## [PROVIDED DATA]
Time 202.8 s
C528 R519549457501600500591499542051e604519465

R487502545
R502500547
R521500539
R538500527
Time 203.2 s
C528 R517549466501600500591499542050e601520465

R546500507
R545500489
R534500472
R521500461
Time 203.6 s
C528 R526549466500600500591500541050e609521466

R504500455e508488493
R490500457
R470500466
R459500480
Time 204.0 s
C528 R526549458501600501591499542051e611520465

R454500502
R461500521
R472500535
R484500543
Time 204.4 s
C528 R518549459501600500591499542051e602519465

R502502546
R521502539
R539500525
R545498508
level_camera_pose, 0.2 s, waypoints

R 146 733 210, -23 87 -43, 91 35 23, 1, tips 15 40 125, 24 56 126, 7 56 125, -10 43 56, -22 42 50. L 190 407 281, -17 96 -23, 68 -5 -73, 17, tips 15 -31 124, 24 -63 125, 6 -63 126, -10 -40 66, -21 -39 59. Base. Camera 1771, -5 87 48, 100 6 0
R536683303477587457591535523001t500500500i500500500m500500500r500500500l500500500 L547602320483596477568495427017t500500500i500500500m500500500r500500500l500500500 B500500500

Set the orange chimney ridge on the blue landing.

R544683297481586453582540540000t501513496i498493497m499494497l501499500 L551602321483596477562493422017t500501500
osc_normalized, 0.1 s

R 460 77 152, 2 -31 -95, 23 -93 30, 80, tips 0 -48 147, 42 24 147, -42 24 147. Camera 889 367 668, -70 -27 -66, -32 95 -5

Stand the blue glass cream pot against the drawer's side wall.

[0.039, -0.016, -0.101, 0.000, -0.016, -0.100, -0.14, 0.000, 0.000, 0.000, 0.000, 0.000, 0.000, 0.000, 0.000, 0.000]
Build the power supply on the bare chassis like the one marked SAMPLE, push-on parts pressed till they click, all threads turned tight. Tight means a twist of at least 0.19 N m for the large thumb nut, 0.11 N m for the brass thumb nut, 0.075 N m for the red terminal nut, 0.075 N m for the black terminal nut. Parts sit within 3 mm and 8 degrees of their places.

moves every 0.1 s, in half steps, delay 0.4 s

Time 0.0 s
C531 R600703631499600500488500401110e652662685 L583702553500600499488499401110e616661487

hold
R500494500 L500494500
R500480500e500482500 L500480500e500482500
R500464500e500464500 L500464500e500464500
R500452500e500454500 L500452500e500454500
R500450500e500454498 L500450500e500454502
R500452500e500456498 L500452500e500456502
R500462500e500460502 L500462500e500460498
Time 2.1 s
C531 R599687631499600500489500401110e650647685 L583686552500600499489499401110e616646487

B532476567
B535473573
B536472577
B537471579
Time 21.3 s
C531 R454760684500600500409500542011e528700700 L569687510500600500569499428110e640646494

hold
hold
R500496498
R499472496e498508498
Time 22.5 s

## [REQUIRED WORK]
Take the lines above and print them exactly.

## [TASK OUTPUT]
Time 202.8 s
C528 R519549457501600500591499542051e604519465

R487502545
R502500547
R521500539
R538500527
Time 203.2 s
C528 R517549466501600500591499542050e601520465

R546500507
R545500489
R534500472
R521500461
Time 203.6 s
C528 R526549466500600500591500541050e609521466

R504500455e508488493
R490500457
R470500466
R459500480
Time 204.0 s
C528 R526549458501600501591499542051e611520465

R454500502
R461500521
R472500535
R484500543
Time 204.4 s
C528 R518549459501600500591499542051e602519465

R502502546
R521502539
R539500525
R545498508
level_camera_pose, 0.2 s, waypoints

R 146 733 210, -23 87 -43, 91 35 23, 1, tips 15 40 125, 24 56 126, 7 56 125, -10 43 56, -22 42 50. L 190 407 281, -17 96 -23, 68 -5 -73, 17, tips 15 -31 124, 24 -63 125, 6 -63 126, -10 -40 66, -21 -39 59. Base. Camera 1771, -5 87 48, 100 6 0
R536683303477587457591535523001t500500500i500500500m500500500r500500500l500500500 L547602320483596477568495427017t500500500i500500500m500500500r500500500l500500500 B500500500

Set the orange chimney ridge on the blue landing.

R544683297481586453582540540000t501513496i498493497m499494497l501499500 L551602321483596477562493422017t500501500
osc_normalized, 0.1 s

R 460 77 152, 2 -31 -95, 23 -93 30, 80, tips 0 -48 147, 42 24 147, -42 24 147. Camera 889 367 668, -70 -27 -66, -32 95 -5

Stand the blue glass cream pot against the drawer's side wall.

[0.039, -0.016, -0.101, 0.000, -0.016, -0.100, -0.14, 0.000, 0.000, 0.000, 0.000, 0.000, 0.000, 0.000, 0.000, 0.000]
Build the power supply on the bare chassis like the one marked SAMPLE, push-on parts pressed till they click, all threads turned tight. Tight means a twist of at least 0.19 N m for the large thumb nut, 0.11 N m for the brass thumb nut, 0.075 N m for the red terminal nut, 0.075 N m for the black terminal nut. Parts sit within 3 mm and 8 degrees of their places.

moves every 0.1 s, in half steps, delay 0.4 s

Time 0.0 s
C531 R600703631499600500488500401110e652662685 L583702553500600499488499401110e616661487

hold
R500494500 L500494500
R500480500e500482500 L500480500e500482500
R500464500e500464500 L500464500e500464500
R500452500e500454500 L500452500e500454500
R500450500e500454498 L500450500e500454502
R500452500e500456498 L500452500e500456502
R500462500e500460502 L500462500e500460498
Time 2.1 s
C531 R599687631499600500489500401110e650647685 L583686552500600499489499401110e616646487

B532476567
B535473573
B536472577
B537471579
Time 21.3 s
C531 R454760684500600500409500542011e528700700 L569687510500600500569499428110e640646494

hold
hold
R500496498
R499472496e498508498
Time 22.5 s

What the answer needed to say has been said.